Ci avverte che è molto possibile, cedendo con noncuranza all'appetito e al capriccio passeggero, imbrigliarci irreparabilmente per questa vita, se non indebolirci e mutilarci per l'eternità. A quel tempo, il tuo atto può sembrare molto piccolo e secolare, un mero affare nel corso ordinario, una piccola transazione come si farebbe con noncuranza dopo la fine della giornata di lavoro, nella quiete di una sera d'estate o nel in mezzo alla cerchia familiare: o può sembrare così necessario che tu non pensi mai alle sue qualità morali, tanto meno che ti interroghi se sei giustificato nel respirare; ma siete avvertiti che se in quell'atto vi è una frantumazione delle speranze spirituali per far posto al libero godimento dei piaceri dei sensi - se vi è una deliberata preferenza delle cose buone di questa vita all'amore di Dio - se , consapevolmente, prendi alla leggera le benedizioni spirituali e le consideri irreali se confrontate con ovvi vantaggi mondani - allora le conseguenze di quell'atto in questa vita ti porteranno grande disagio e disagio, grande perdita e irritazione, un'agonia di rimorso e una vita - lungo pentimento.

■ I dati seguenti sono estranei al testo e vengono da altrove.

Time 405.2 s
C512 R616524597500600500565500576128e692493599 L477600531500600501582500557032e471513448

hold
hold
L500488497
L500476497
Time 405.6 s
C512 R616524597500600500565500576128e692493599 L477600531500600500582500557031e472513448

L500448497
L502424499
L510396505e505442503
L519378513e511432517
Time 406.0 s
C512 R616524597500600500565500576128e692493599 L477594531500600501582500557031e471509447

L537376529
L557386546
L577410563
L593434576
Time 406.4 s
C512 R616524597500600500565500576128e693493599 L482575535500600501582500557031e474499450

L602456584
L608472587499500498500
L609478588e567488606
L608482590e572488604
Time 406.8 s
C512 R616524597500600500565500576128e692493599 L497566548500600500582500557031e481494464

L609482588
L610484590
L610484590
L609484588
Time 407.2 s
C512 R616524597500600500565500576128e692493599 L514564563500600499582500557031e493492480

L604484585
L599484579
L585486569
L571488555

Sei avvertito di questo, e in modo più commovente, dalle commoventi suppliche, dalle lacrime amare e dalle lacrime di Esaù.

Ma anche quando la nostra vita è irrimediabilmente rovinata, rimane una speranza per il nostro carattere e per noi stessi, non certo se le nostre disgrazie ci amareggiano, non se il risentimento è il risultato principale della nostra sofferenza; ma se, domando il risentimento, e dando la colpa a noi stessi invece di cercare di fissarla sugli altri, ci vendichiamo della vera fonte della nostra rovina ed estirpiamo dal nostro carattere la radice dell'amarezza.

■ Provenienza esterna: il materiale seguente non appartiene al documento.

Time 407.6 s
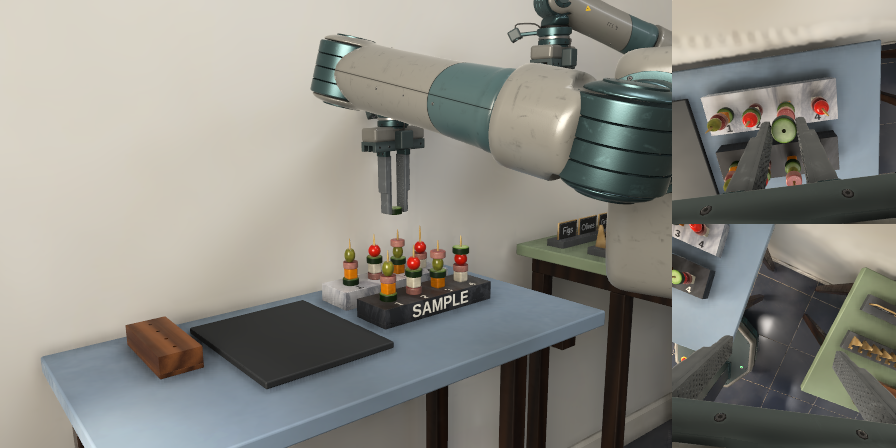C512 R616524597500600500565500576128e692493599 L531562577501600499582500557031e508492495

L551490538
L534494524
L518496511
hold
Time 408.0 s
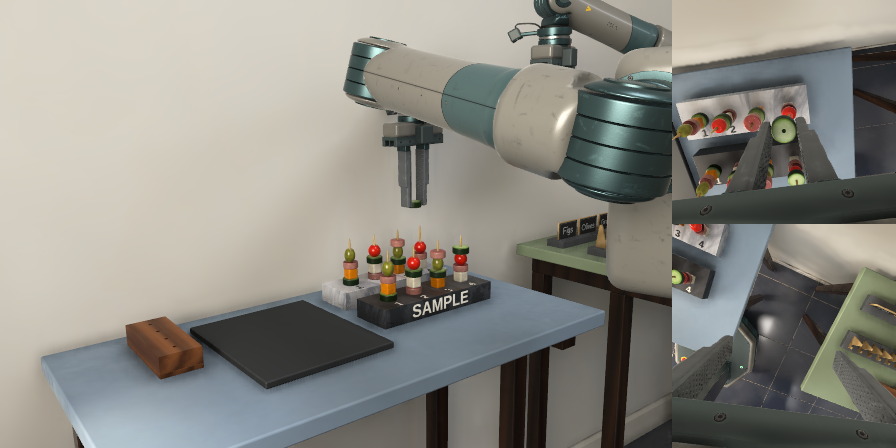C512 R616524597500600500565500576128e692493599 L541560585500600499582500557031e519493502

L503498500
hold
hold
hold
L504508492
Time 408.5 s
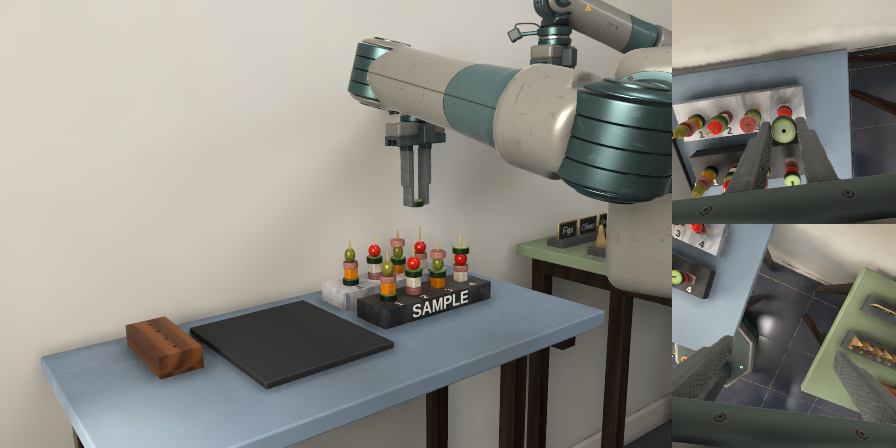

Doloroso e difficile è tale scuola. Richiede semplicità, umiltà e sincerità, qualità non frequenti. Richiede una pazienza costante; poiché colui che comincia così a seminare allo spirito tardi nella vita deve accontentarsi dei frutti interiori, della pace della coscienza, dell'aumento della rettitudine e dell'umiltà, e deve imparare a vivere senza molto di ciò che tutti gli uomini naturalmente desiderano.

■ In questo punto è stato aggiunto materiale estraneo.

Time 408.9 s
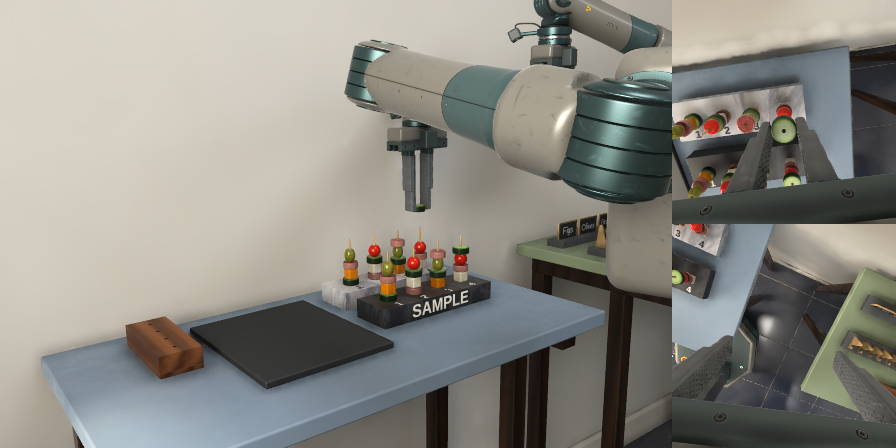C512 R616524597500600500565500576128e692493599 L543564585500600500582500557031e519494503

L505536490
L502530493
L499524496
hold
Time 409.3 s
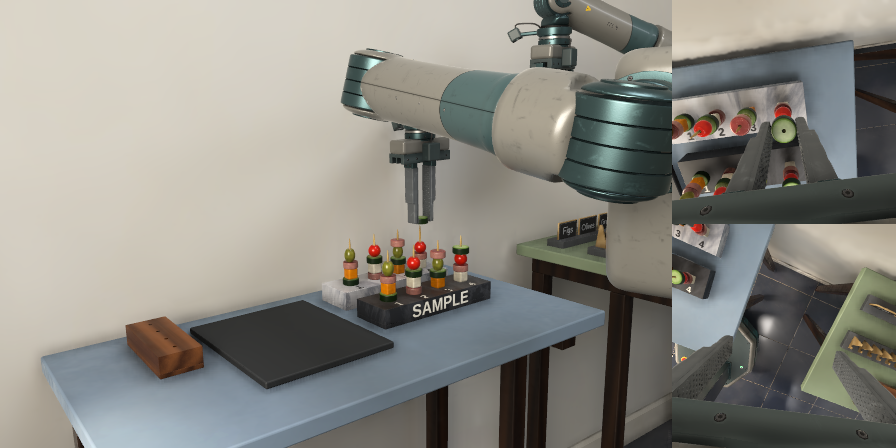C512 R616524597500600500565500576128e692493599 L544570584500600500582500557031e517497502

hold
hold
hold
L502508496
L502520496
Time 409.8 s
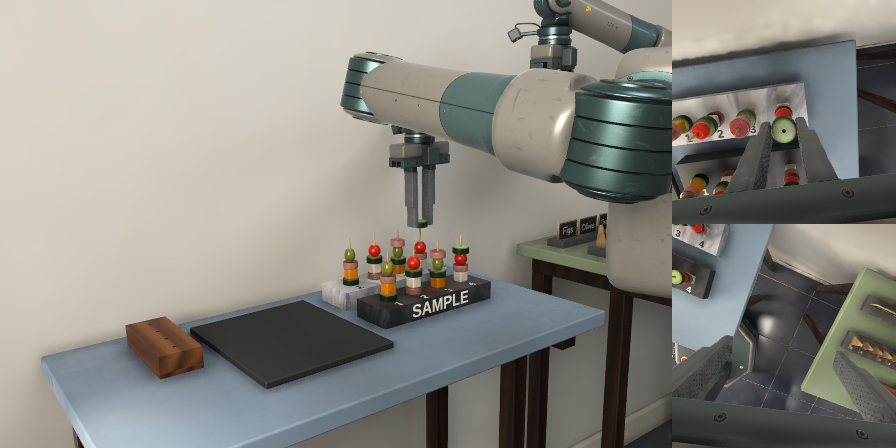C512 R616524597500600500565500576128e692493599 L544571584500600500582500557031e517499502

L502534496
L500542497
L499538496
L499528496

Mentre ogni membro della famiglia di Isacco ha così il suo piano e si sforza di realizzare la sua intenzione privata, il risultato è che lo scopo di Dio è adempiuto. Nell'azione umana, tale fede in Dio come esisteva era ricoperta di incomprensione e sfiducia in Dio. Ma nonostante gli espedienti meschini e meschini, l'astuzia miope, l'incredulità goffa, la mondanità profana delle parti umane nella transazione, la verità e la misericordia di Dio trovano ancora una via per se stesse.

Se la cosa fosse lasciata nelle nostre mani, dovremmo fare naufragio anche della salvezza di cui siamo forniti. Portiamo nei nostri rapporti con esso lo stesso egoismo, incostanza e mondanità che lo rendevano necessario: e Dio non aveva pazienza da sopportare, né misericordia per invitarci; se non avesse la saggezza per governarci nell'uso della sua grazia, così come la saggezza per escogitare il suo primo conferimento, dovremmo perire con l'acqua della vita alle nostre labbra.